Tra queste attività “non essenziali” rientrano anche gli impianti sciistici. Non si scierà quindi sulle Alpi e la stagione sciistica appena iniziata rischia di essere stroncata sul nascere. Il blocco di piste da sci e impianti di risalita per i non agonisti rischia di mettere in ginocchio le già fragili economie di molte vallate alpine; un provvedimento nato forse dalle immagini provenienti dal primo giorno di apertura delle piste da sci di Cervinia con assembramenti – all'aperto, con mascherina e misurazione della temperatura -, inferiori a quelli che quotidianamente si trovano ad affrontare i fruitori dei mezzi di trasporto pubblici.
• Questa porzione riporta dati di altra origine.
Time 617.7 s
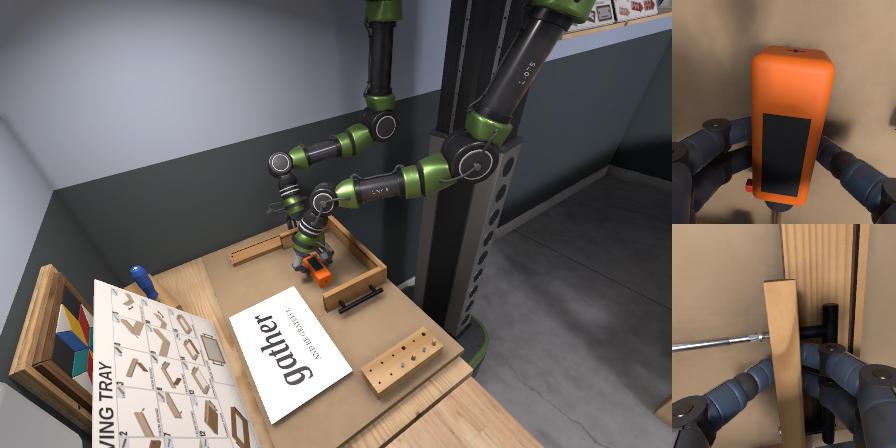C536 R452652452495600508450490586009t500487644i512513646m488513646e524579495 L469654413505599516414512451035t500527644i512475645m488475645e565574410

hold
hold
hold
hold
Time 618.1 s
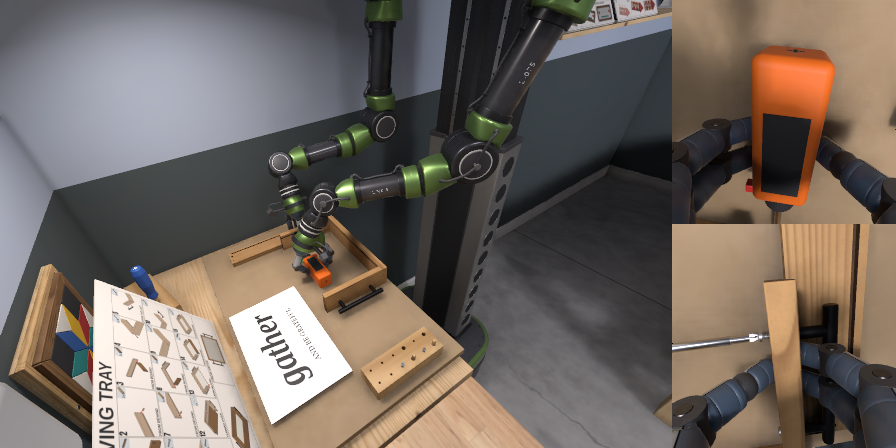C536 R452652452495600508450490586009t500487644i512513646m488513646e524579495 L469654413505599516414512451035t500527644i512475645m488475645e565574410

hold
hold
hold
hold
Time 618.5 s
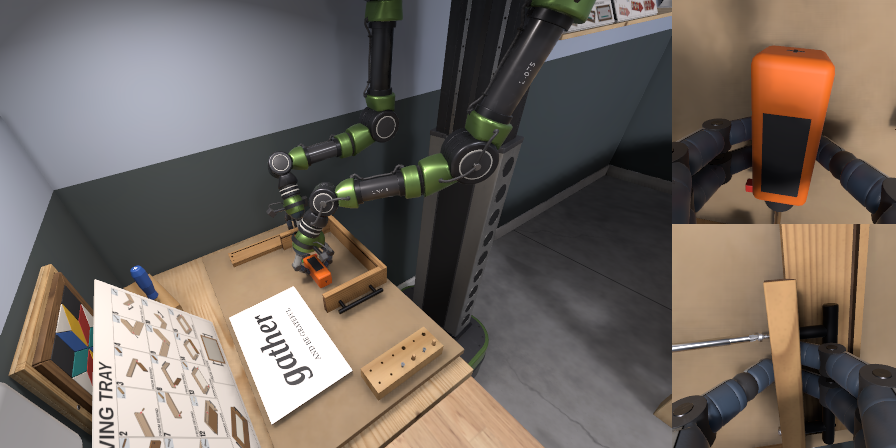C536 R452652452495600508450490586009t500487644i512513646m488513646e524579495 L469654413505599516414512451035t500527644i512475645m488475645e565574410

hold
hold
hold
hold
Svizzera, Francia e Austria, pur con tutte le restrizioni anti-coronavirus hanno mantenuto l'apertura degli impianti: mettiamo a punto qualunque protocollo voglia il governo – continua Panza - ma prevediamo l'apertura per salvare la stagione invernale, un giro d'affari che pesa 11mld e circa l'11% del Pil generato dal comparto turismo, nonché posti di lavoro diretti e d'indotto.
I dati delle associazioni di categoria Fedrefuni e Anef parlano di 15.000 impiegati direttamente nel settore, di cui un terzo fissi ovvero non stagionali e di un indotto calcolato in 150.000 posti di lavoro nel settore degli impianti sciistici tra maestri di sci, ristoratori ecc.; di questo indotto possiamo stimare che circa l'80% sia composto da stagionali, che erano già stagionali dall'estate scorsa in cui hanno lavorato poco – se hanno lavorato - e che si apprestano ad affrontare un'altra stagione senza coperture economiche di nessun tipo, con in più, per i ristoratori, l'aggravio di tutte le limitazioni del caso.
Oltre alle chiusure il Governo ha annunciato indennizzi, bene, purché siano risorse reali e non quei fondi già promessi questa primavera e non ancora pervenuti, dispersi tra un decreto e l'altro, e che tengano conto di tutti...
Così in una nota l'europarlamentare Alessandro Panza, responsabile del Dipartimento aree montane della Lega.